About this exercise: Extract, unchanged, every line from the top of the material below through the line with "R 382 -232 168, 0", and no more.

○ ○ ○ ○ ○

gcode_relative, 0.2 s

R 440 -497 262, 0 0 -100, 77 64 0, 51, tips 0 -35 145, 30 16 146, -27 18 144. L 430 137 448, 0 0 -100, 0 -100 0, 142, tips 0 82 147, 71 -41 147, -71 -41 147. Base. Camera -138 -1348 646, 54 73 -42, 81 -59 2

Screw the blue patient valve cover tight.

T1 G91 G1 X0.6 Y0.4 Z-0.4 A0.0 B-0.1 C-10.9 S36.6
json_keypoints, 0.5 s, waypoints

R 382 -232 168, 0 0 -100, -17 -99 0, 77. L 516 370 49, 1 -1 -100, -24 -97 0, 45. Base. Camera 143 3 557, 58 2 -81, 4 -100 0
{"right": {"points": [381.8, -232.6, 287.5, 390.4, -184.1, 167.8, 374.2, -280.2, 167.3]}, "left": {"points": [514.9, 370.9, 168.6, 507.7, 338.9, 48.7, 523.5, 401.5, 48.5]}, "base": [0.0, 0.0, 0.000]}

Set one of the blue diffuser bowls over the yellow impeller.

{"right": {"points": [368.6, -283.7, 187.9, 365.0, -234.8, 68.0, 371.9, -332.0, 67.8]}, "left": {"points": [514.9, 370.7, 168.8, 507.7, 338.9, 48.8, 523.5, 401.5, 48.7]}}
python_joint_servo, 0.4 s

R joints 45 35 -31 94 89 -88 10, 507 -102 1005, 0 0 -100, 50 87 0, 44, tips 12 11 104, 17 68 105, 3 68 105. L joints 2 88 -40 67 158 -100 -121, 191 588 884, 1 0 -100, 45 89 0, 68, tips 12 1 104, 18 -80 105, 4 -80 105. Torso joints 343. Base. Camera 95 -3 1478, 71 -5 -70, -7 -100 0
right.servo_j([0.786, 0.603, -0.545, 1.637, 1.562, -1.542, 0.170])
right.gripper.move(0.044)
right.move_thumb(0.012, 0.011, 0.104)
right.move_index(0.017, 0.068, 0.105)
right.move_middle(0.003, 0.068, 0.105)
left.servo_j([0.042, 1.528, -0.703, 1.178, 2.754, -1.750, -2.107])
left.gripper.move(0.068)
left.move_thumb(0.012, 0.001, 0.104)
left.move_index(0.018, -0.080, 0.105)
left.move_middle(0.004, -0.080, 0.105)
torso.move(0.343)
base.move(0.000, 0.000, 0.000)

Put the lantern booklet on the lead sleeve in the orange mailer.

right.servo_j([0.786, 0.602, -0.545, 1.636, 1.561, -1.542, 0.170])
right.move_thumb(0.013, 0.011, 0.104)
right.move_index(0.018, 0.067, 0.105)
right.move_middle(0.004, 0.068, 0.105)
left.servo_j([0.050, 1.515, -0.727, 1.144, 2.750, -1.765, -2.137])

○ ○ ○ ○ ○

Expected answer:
gcode_relative, 0.2 s

R 440 -497 262, 0 0 -100, 77 64 0, 51, tips 0 -35 145, 30 16 146, -27 18 144. L 430 137 448, 0 0 -100, 0 -100 0, 142, tips 0 82 147, 71 -41 147, -71 -41 147. Base. Camera -138 -1348 646, 54 73 -42, 81 -59 2

Screw the blue patient valve cover tight.

T1 G91 G1 X0.6 Y0.4 Z-0.4 A0.0 B-0.1 C-10.9 S36.6
json_keypoints, 0.5 s, waypoints

R 382 -232 168, 0 0 -100, -17 -99 0, 77. L 516 370 49, 1 -1 -100, -24 -97 0, 45. Base. Camera 143 3 557, 58 2 -81, 4 -100 0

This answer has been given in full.